There comes a stage when acute pain turns to a throbbing, generalized ache. I reached out for a handhold and dragged my protesting body close enough to give me a view over the edge. Then I forced myself to watch what was happening below me. I couldn’t believe that Bernard would simply leave me stranded in the hayloft. He meant to kill me, and I was damn sure nothing I’d said had shaken his resolution.
He’d rested the shotgun against the wall. For some obscure reason, he was rearranging the bales, dragging one from the back of the barn towards the center, than a second one. He took a knife from his pocket, cut the cord on the second bale, and scattered loose hay across the floor.
Presently he disappeared from view below me, and I heard a muffled, dragging sound, which I assumed was a third bale about to be added to the stack.
I was wrong. The object that Bernard was tugging across the barn was a body. A dead body. Male.
The jacket and shirt were heavily bloodstained. I couldn’t tell yet if I knew the face, because it was upside down from my vantage point.
Irrespective of who it was, I shivered. I understood now why Bernard had shrugged off my warnings. It was no use telling him that killing me would be something else, a different class of crime, because he’d already enrolled himself for the class. He was blooded, a killer like his mother.
Reasoning with him was a futile exercise. He meant to kill me, too, and there was no way I could dissuade him.
I watched him hump the corpse onto the bales. They served as a catafalque, as if for a lying-in-state. Except that the body was spreadeagled across the top with legs apart, one arm hanging down and eyes open, seeming to stare up at me.
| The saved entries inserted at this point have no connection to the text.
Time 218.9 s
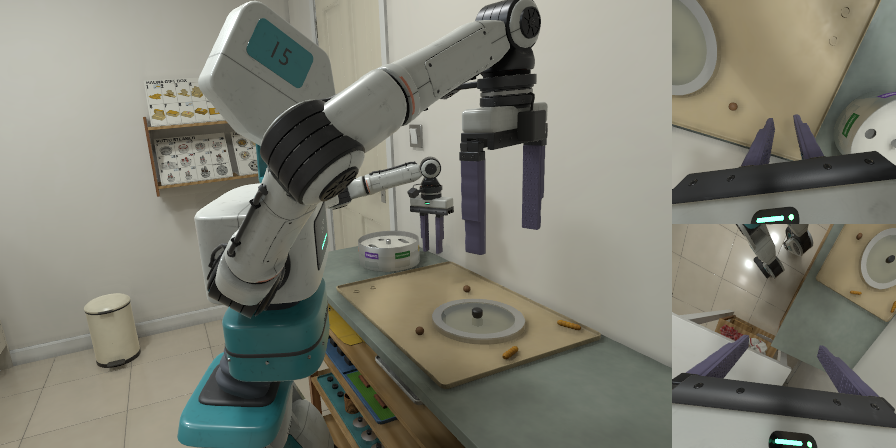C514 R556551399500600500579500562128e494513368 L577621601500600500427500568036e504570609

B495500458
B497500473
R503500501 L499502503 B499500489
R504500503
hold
I stared back, for the face was right-way-up now, and I could see who it was.
Harry Ashenfelter.
TWENTY-TWO
Death had colored him blue and white. A leaden blue with blotches of white down the left side of the forehead, cheekbone, and jaw. He’d been face down on a hard surface for some time, and these were the points of contact. I didn’t have to be a pathologist to work that out. Another observation for the medics among you: his limbs had flopped over the sides of the bales, so rigor mortis had not yet developed to any obvious extent. As I picture the scene, it helps me to be clinical. It subdues the horror.
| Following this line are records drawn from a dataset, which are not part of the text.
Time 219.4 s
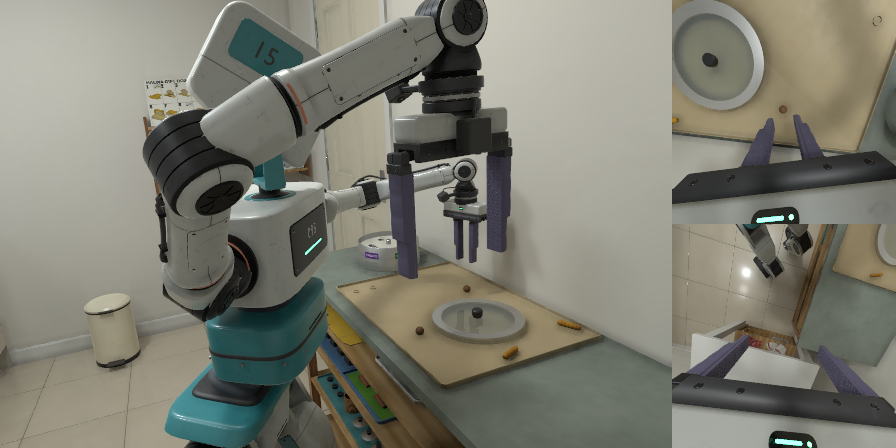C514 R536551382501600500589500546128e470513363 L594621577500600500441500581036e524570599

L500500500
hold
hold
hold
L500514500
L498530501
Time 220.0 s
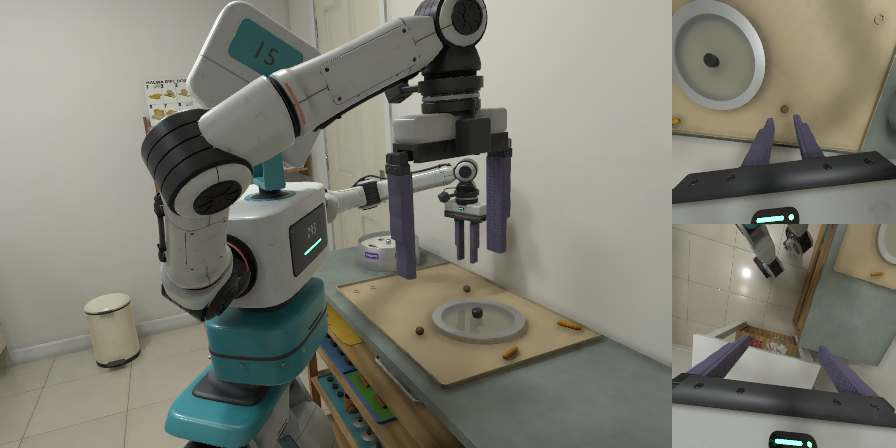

I stared down at him from the loft with more respect than I’d felt for him as a living being. He’d shown precious little concern for either of his wives while they were alive, but it seemed that some vestige of loyalty or husbandly duty towards Sally had impelled him to try to find her murderer. He must have driven through the night to Somerset after leaving me stunned in Pangbourne. He’d believed me when I’d told him that the answer to the mystery would be found at Gifford Farm. Like me, he’d decided to investigate alone.
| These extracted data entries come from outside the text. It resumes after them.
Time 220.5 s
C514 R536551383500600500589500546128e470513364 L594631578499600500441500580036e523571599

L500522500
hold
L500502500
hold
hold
For this, he’d been shot through the heart.
These people were steeped in blood.
My turn next.
You, my wily reader, may already have deduced how Bernard Lockwood proposed to kill me. I hadn’t. I must tell you that my blitzed brain was barely functioning. I couldn’t think past the shock of Harry’s corpse.
My eyes were still on him when I heard the creak of the barn door. Bernard had opened it and stepped outside.
I blinked, snapped my thoughts roughly together, and shifted my focus. He’d taken the shotgun with him.
Escape, an inner voice urgently told me. Move yourself. Get out of here. You can break your fall on the bales. All right, there’s a body down there, but he’s dead, and that’s how you’ll be if you’re squeamish now.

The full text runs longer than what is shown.